Sometimes I'm the poster child for premature optimization.

Normally, I write something and if it is fast enough I don't look at the benchmarks. I've written a lot of Go, so I generally have performant code that gets the job done without benchmarking. Most of what I write has a specific audience, so I can simply base it on if it holds up with the clients.

But certain work, such as work on public APIs or my own home projects involving networking need benchmarks for optimizations.

Right now I'm doing a lot of network multiplexing code (home project) and I track connections via uint32s that represent a particular connection to a client.

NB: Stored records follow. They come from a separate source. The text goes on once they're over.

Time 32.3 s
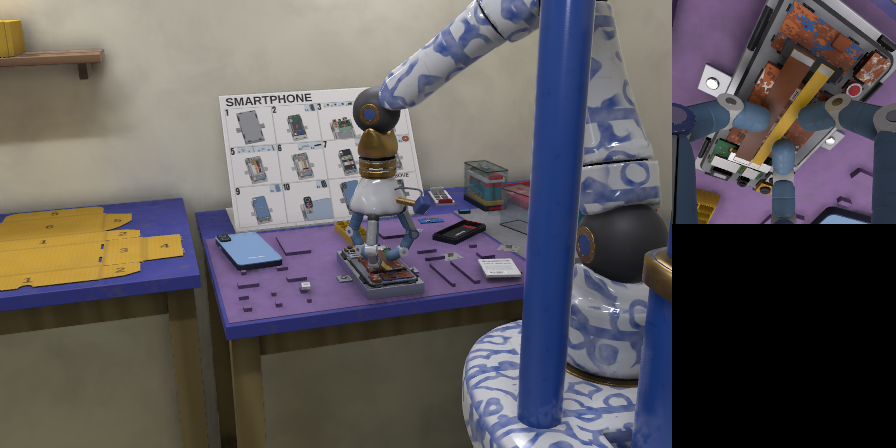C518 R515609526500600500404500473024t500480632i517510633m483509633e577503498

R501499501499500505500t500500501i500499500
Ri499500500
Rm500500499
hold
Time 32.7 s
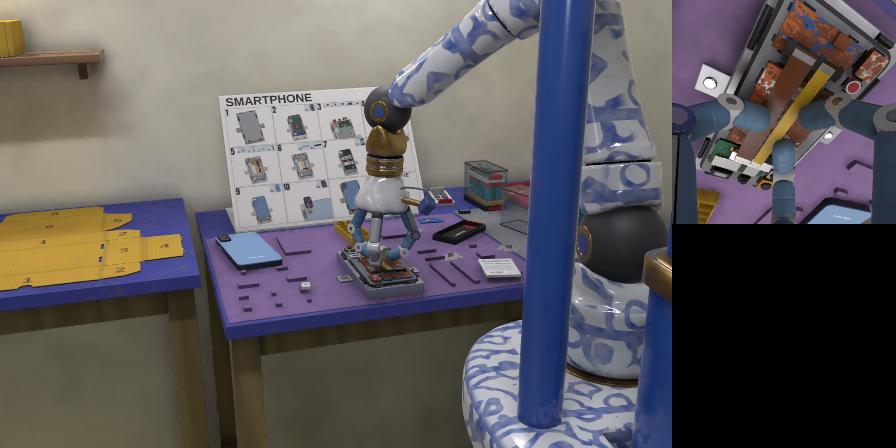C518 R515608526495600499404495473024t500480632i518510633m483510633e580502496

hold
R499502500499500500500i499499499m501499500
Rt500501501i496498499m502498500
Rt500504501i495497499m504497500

As packets come in, I need to see the descriptor and map onto the right backend client. While I can have thousands of connections at any given time, adding a new connection pales in comparison to the number of packet lookups I must do for all data being multiplexed in order to route data correctly.

My two data structures

There are two basic paths I decided I want to take, either:

  • A map[uint32]conn that maps my identifier to a conn object and is protected by a sync.Mutex
  • An atomic.Value that holds the map[uint32]conn for frictionless reads but must make a copy of the map protected by a mutex when adding a value

I wanted to benchmark this in the case of 1,000/10,000/100,000 values.

Benchmark Code

Here's the code in the playground, but you'll need to run it on your own machine as the playground doesn't support benchmarking:

https://play.golang.org/p/pometRnZuR0

The Results

Using Atomic

Adding a single entry

| Map Size | Time per op | Allocs |
| ----------- | ----------- |
| 1000 | 37136 ns/op | 7 allocs/op
| 10000 | 358635 ns/op | 12 allocs/op
| 100000 | 4347930 ns/op | 1677 allocs/op

Fetching a single entry

Map Size Time per op
1000 7.54 ns/op
10000 7.58 ns/op
100000 7.39 ns/op

Geting 10,000 items with an Add every 100 Gets

Running some side tests, writes get progressively worse but really nosedive at 100,000 items.

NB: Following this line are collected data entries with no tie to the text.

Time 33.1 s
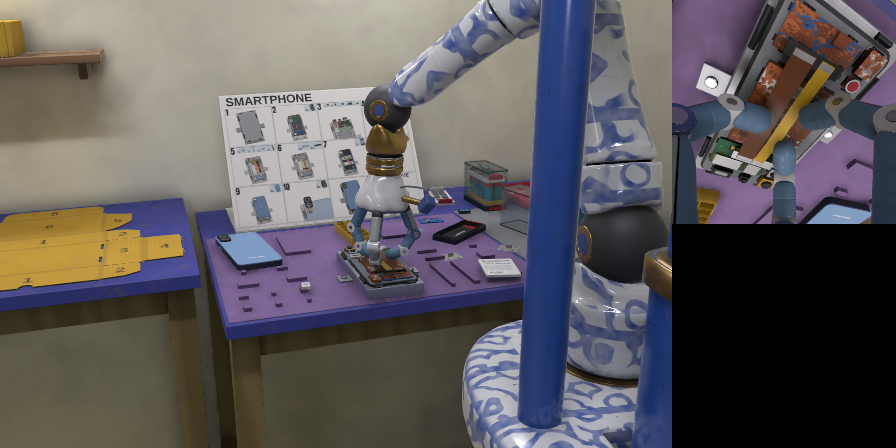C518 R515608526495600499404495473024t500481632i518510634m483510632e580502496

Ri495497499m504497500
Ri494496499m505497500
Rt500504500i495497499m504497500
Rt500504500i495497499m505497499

Reads stay constant at about 130ns for a read when we are putting it under a bunch of read pressure (spinning off read/write goroutines as fast as possible).

Using Mutex

Adding a single entry

| Map Size | Time per op | Allocs |
| ----------- | ----------- |
| 1000 | 25.9 ns/op | 0 allocs/op
| 10000 | 22.4 ns/op | 0 allocs/op
| 100000 | 25.7 ns/op | 0 allocs/op

Fetching a single entry

Map Size Time per op
1000 19.5 ns/op
10000 17.3 ns/op
100000 17.5 ns/op

Geting 10,000 items with an Add every 100 Gets

Map Size Time per op
1000 3687016 ns/op
10000 3654590 ns/op
100000 3755740 ns/op

This shows that if we have a new addition/subtraction every 100 requests and we do 10K requests, it takes around 3.4MS to do all 10K.

That is 340ns on average when under a lot of read pressure.

Conclusion

We all know that micro-benchmarks lie. There are lies, damn lies, and micro benchmarks.

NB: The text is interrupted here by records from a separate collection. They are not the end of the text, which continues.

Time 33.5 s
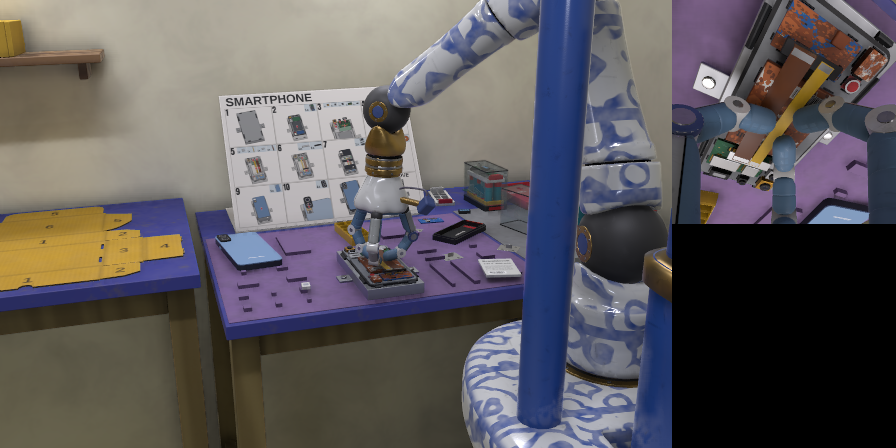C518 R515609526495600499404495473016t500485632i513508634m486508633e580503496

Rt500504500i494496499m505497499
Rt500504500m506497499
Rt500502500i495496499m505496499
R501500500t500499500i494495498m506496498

There is a secret cost when you have allocs happening on every call, you pay during garbage collection and that isn't shown.

Running my model in my head, I don't like either one is great for my use case. Now, sub-ms times are probably fine and if I had to choose I'd probably just do the mutex. Because I have a multiplexed connection on a single incoming io.Reader in my use case:

  • I don't want head of line block when adding a new connection
  • I would like Reads to have the atomic speed for reads

In the end, I used a blended approach.

  • All reads read from an atomic.Value. If the values is not found, it reads from a standard map with a RWMutex (which is significantly slower than Mutex if reads aren't a lot higher than writes)
  • All writes write to the map and then push an update function into a buffered channel that updates the atomic.Value (for an Add() or Delete())

Basically, I went with a read cache based on atomic where we fall back on a slower map when we don't hit.

You will be disappointed to know I didn't benchmark this, I'm going to wait until I can do it in the real world. In a synthetic benchmark, I would have to make guesses on how often a read would occur that doesn't hit the atomic.Value map. In addition, I don't know how often writes might actually block when the channel buffer for updates is reached.

If your wondering if I realized I probably prematurely optimized, yep I sure did.